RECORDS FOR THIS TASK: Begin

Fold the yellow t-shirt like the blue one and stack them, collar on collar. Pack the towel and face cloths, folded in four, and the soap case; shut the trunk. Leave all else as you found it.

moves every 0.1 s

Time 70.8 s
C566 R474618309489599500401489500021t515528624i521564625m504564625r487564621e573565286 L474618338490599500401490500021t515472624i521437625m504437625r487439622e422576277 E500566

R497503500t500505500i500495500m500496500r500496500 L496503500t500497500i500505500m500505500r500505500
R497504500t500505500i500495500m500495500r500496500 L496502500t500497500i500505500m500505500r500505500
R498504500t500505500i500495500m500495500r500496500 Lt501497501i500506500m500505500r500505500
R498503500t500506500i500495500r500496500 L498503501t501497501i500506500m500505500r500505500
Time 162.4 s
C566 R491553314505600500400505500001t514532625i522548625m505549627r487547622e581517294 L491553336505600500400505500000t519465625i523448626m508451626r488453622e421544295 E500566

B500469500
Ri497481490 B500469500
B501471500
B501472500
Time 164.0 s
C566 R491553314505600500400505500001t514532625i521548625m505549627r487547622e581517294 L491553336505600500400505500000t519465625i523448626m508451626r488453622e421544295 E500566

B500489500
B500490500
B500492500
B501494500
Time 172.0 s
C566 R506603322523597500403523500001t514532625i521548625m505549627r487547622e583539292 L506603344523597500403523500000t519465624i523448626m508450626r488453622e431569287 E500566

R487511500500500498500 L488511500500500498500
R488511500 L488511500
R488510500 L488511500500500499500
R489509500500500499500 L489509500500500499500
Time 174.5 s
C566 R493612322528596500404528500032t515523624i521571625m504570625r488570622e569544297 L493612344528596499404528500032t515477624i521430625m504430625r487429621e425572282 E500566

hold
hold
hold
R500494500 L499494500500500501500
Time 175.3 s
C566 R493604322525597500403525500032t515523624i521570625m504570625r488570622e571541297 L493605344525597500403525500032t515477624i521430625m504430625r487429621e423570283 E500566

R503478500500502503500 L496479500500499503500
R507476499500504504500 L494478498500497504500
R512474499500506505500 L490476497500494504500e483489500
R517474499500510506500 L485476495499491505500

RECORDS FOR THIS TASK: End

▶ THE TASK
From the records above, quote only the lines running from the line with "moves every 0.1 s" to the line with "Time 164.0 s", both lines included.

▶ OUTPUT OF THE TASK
moves every 0.1 s

Time 70.8 s
C566 R474618309489599500401489500021t515528624i521564625m504564625r487564621e573565286 L474618338490599500401490500021t515472624i521437625m504437625r487439622e422576277 E500566

R497503500t500505500i500495500m500496500r500496500 L496503500t500497500i500505500m500505500r500505500
R497504500t500505500i500495500m500495500r500496500 L496502500t500497500i500505500m500505500r500505500
R498504500t500505500i500495500m500495500r500496500 Lt501497501i500506500m500505500r500505500
R498503500t500506500i500495500r500496500 L498503501t501497501i500506500m500505500r500505500
Time 162.4 s
C566 R491553314505600500400505500001t514532625i522548625m505549627r487547622e581517294 L491553336505600500400505500000t519465625i523448626m508451626r488453622e421544295 E500566

B500469500
Ri497481490 B500469500
B501471500
B501472500
Time 164.0 s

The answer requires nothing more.